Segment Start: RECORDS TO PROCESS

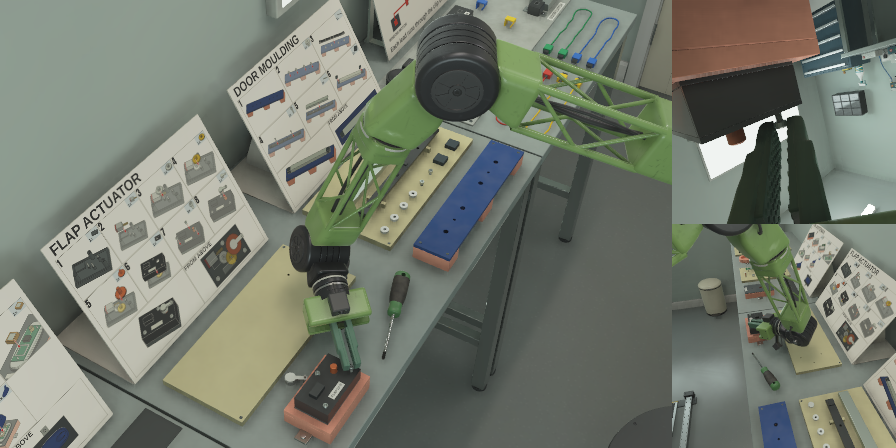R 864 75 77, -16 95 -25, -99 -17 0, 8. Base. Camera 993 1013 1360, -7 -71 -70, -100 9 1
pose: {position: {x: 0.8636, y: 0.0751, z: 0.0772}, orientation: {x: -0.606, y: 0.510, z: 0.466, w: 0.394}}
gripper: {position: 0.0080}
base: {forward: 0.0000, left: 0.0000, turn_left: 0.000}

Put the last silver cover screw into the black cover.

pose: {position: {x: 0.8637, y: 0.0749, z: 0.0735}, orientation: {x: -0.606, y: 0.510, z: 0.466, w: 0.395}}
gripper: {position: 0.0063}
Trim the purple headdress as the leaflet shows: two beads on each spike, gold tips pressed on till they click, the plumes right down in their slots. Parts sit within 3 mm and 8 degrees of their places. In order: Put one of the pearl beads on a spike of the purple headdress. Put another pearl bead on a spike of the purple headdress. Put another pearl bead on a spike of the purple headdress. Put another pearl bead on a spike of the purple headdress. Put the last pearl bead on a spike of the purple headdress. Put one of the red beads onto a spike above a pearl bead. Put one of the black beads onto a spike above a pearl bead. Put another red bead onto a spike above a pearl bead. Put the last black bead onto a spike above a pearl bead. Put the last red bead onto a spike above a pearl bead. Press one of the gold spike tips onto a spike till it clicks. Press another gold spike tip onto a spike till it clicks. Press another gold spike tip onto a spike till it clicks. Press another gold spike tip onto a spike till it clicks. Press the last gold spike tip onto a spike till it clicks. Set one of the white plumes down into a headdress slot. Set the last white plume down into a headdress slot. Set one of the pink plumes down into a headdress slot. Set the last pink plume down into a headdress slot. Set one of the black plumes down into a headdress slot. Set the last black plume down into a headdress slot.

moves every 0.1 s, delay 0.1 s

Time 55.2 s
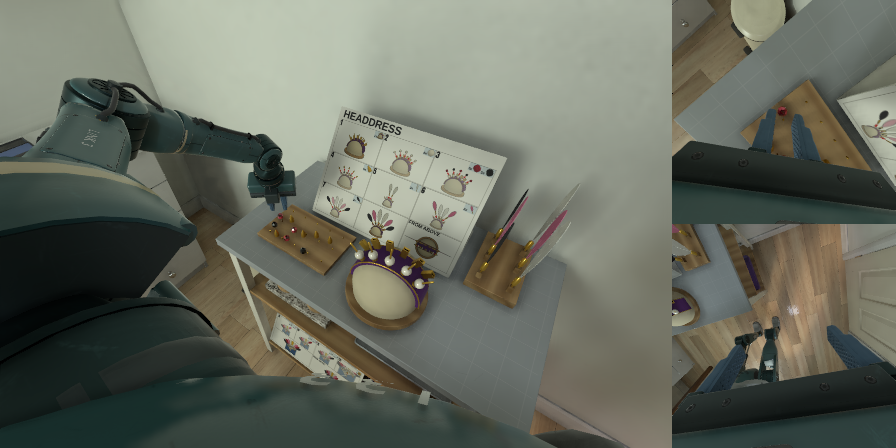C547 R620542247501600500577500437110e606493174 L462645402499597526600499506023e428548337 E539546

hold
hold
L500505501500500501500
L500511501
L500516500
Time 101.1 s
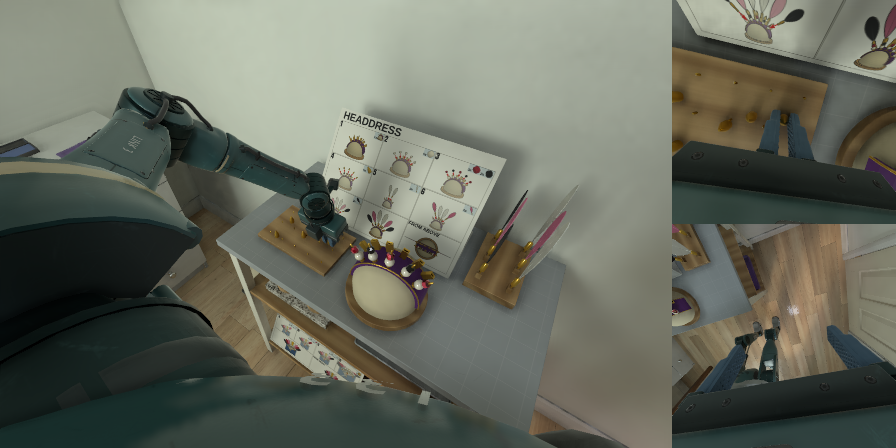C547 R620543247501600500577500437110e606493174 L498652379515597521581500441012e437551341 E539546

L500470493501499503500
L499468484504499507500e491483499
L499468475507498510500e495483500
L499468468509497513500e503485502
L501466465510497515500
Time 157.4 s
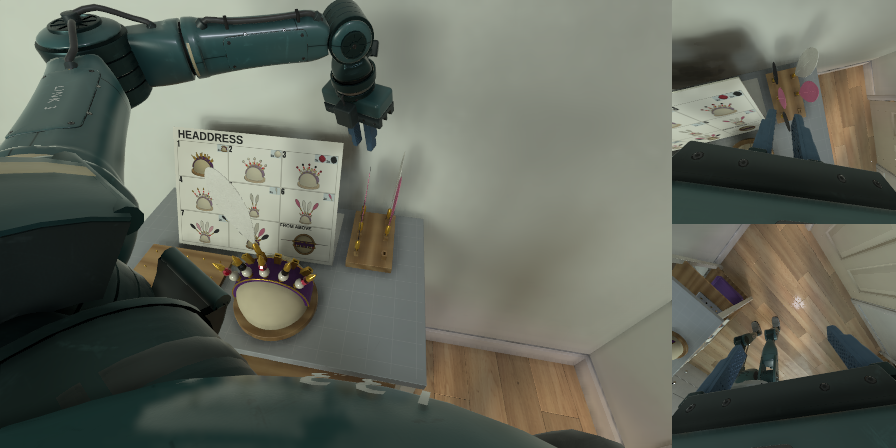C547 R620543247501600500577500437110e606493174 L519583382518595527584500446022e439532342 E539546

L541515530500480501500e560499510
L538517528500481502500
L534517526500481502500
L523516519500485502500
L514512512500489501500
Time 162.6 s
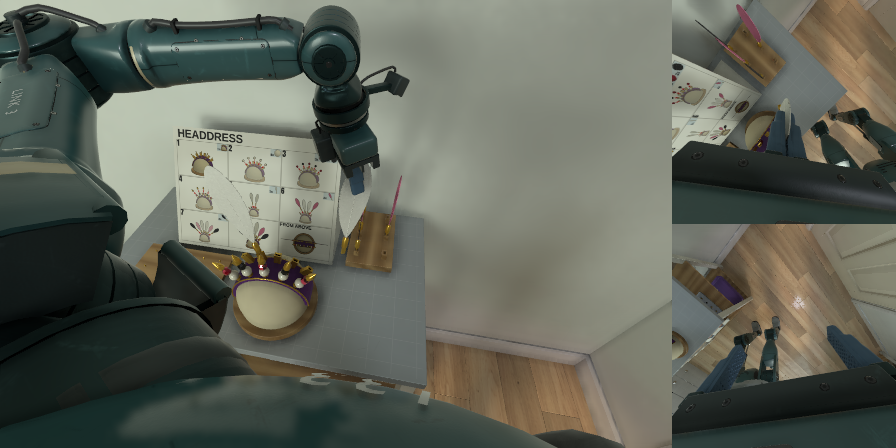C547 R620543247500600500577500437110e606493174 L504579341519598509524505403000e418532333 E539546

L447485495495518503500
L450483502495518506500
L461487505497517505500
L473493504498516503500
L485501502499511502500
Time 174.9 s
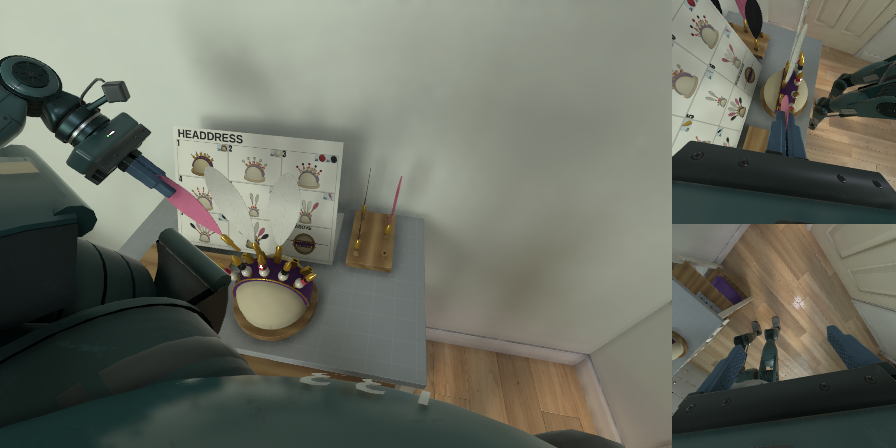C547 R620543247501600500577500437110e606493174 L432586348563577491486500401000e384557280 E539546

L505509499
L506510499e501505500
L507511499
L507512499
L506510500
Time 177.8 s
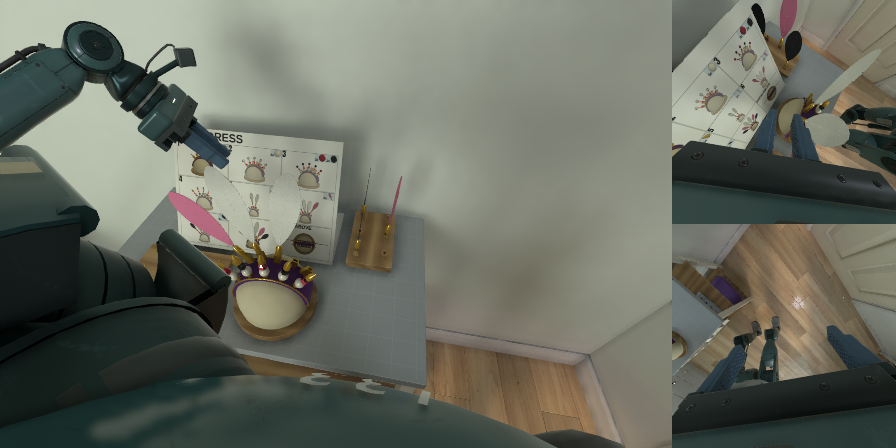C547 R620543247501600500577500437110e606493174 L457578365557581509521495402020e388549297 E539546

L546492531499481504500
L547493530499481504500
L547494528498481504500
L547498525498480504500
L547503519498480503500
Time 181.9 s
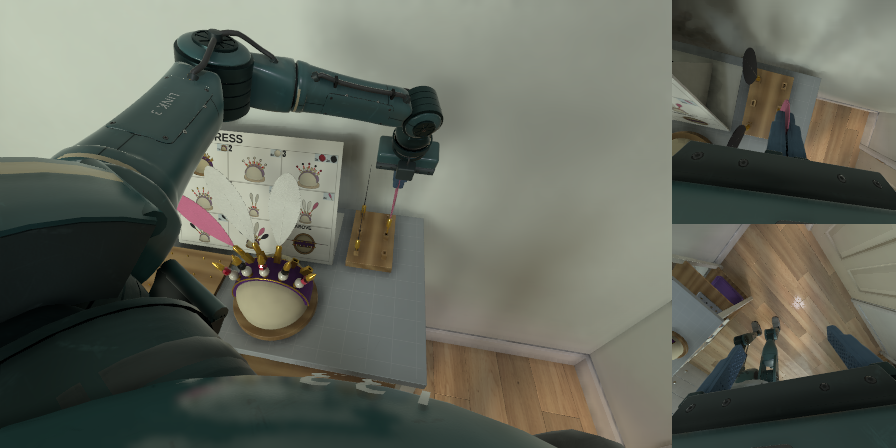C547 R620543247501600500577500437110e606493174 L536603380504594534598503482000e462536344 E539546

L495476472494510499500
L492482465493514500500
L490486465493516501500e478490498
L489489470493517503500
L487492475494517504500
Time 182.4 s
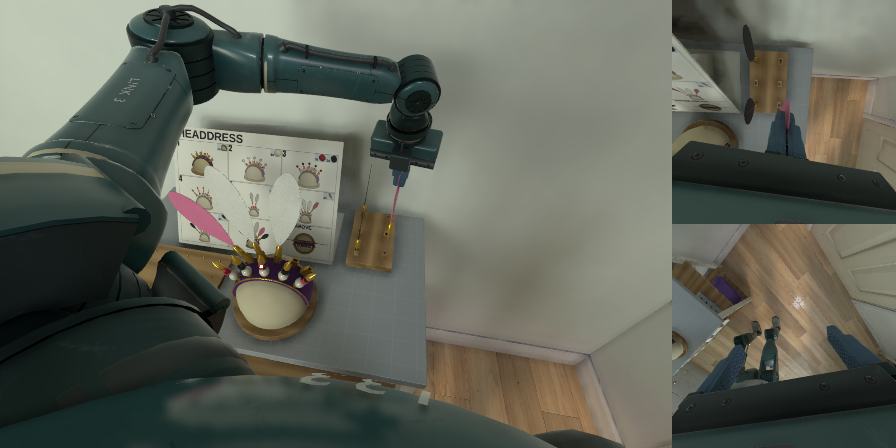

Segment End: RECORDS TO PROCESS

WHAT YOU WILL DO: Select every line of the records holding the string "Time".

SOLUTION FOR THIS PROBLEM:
Time 55.2 s
Time 101.1 s
Time 157.4 s
Time 162.6 s
Time 174.9 s
Time 177.8 s
Time 181.9 s
Time 182.4 s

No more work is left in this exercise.